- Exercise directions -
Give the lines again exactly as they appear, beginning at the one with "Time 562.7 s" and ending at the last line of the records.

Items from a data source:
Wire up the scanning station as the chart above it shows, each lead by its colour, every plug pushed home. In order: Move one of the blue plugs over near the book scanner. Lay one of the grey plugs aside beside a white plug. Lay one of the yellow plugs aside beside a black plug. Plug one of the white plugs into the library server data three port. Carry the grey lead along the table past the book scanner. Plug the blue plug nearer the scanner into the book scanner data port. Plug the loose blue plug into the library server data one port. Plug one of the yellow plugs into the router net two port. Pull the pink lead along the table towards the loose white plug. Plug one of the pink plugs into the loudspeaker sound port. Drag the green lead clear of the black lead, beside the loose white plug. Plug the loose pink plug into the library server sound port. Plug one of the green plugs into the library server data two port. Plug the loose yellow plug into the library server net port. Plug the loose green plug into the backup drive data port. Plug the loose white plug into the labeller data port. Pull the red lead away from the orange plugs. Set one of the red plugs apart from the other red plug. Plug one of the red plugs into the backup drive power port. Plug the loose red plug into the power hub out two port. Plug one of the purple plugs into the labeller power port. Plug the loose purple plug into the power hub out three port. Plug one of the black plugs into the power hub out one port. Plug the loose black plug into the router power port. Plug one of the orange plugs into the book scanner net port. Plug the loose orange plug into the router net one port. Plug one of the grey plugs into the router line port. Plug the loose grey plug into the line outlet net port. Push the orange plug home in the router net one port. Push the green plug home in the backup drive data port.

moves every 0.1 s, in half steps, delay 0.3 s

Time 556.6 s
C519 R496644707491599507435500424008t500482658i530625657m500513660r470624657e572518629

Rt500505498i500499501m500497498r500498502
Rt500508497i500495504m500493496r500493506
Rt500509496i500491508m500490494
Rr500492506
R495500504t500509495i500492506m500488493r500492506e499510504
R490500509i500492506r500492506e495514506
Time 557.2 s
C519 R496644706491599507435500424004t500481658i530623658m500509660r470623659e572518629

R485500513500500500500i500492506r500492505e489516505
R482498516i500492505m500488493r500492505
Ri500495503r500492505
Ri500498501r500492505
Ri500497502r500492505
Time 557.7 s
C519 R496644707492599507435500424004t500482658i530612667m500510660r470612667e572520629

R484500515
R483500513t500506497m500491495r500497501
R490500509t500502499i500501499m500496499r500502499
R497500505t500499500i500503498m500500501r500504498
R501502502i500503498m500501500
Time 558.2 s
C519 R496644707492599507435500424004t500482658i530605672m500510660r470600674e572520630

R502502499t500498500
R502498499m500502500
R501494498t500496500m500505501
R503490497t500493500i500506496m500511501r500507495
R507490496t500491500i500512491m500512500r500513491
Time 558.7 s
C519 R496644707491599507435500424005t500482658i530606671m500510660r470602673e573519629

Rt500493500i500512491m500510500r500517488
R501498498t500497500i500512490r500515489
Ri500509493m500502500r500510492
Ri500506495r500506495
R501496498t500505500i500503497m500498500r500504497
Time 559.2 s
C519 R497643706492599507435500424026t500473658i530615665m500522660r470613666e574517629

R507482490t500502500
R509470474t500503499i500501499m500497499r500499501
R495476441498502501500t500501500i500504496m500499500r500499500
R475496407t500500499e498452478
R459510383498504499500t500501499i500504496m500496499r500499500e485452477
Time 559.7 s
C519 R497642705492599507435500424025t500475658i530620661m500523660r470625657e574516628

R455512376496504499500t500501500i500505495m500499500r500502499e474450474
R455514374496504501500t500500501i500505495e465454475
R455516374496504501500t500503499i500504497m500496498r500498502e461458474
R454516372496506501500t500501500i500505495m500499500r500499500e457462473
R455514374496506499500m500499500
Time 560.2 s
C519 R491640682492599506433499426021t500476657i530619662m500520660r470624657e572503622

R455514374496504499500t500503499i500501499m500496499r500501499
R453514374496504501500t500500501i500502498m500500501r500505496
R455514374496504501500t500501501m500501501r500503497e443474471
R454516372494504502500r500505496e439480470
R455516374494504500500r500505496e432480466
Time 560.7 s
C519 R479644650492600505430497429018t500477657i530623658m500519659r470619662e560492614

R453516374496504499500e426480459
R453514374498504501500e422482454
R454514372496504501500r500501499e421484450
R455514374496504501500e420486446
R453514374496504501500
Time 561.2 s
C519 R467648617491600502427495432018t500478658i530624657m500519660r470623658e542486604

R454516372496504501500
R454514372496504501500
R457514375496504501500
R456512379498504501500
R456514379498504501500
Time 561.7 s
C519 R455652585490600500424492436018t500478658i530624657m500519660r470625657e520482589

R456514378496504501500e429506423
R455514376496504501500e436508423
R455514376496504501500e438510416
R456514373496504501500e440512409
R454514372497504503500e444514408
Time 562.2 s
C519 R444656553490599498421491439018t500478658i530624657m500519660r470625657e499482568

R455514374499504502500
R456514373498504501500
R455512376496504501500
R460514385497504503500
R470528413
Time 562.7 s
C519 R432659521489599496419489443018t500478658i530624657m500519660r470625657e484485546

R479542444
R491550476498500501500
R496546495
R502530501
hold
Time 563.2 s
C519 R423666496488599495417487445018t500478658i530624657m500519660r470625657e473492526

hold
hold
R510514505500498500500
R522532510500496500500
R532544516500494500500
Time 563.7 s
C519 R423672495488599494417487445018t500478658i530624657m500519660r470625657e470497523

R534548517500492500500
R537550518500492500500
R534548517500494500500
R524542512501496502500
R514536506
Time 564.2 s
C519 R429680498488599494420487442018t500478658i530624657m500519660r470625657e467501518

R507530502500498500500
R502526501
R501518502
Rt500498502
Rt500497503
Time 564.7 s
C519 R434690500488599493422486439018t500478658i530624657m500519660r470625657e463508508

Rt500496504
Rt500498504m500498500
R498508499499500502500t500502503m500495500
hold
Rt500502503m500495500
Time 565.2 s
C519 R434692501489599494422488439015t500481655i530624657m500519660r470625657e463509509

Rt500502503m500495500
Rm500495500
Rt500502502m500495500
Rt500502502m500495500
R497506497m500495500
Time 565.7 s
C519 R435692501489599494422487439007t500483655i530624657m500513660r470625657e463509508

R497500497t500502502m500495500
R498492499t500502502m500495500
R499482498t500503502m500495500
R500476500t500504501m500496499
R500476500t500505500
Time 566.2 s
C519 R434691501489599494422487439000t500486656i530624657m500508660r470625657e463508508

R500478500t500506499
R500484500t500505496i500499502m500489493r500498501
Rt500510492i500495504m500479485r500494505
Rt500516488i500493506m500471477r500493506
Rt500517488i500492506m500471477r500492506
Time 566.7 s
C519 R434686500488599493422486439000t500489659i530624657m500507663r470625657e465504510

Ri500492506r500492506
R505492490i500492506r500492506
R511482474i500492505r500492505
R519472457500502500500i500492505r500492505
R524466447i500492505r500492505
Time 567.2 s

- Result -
Time 562.7 s
C519 R432659521489599496419489443018t500478658i530624657m500519660r470625657e484485546

R479542444
R491550476498500501500
R496546495
R502530501
hold
Time 563.2 s
C519 R423666496488599495417487445018t500478658i530624657m500519660r470625657e473492526

hold
hold
R510514505500498500500
R522532510500496500500
R532544516500494500500
Time 563.7 s
C519 R423672495488599494417487445018t500478658i530624657m500519660r470625657e470497523

R534548517500492500500
R537550518500492500500
R534548517500494500500
R524542512501496502500
R514536506
Time 564.2 s
C519 R429680498488599494420487442018t500478658i530624657m500519660r470625657e467501518

R507530502500498500500
R502526501
R501518502
Rt500498502
Rt500497503
Time 564.7 s
C519 R434690500488599493422486439018t500478658i530624657m500519660r470625657e463508508

Rt500496504
Rt500498504m500498500
R498508499499500502500t500502503m500495500
hold
Rt500502503m500495500
Time 565.2 s
C519 R434692501489599494422488439015t500481655i530624657m500519660r470625657e463509509

Rt500502503m500495500
Rm500495500
Rt500502502m500495500
Rt500502502m500495500
R497506497m500495500
Time 565.7 s
C519 R435692501489599494422487439007t500483655i530624657m500513660r470625657e463509508

R497500497t500502502m500495500
R498492499t500502502m500495500
R499482498t500503502m500495500
R500476500t500504501m500496499
R500476500t500505500
Time 566.2 s
C519 R434691501489599494422487439000t500486656i530624657m500508660r470625657e463508508

R500478500t500506499
R500484500t500505496i500499502m500489493r500498501
Rt500510492i500495504m500479485r500494505
Rt500516488i500493506m500471477r500493506
Rt500517488i500492506m500471477r500492506
Time 566.7 s
C519 R434686500488599493422486439000t500489659i530624657m500507663r470625657e465504510

Ri500492506r500492506
R505492490i500492506r500492506
R511482474i500492505r500492505
R519472457500502500500i500492505r500492505
R524466447i500492505r500492505
Time 567.2 s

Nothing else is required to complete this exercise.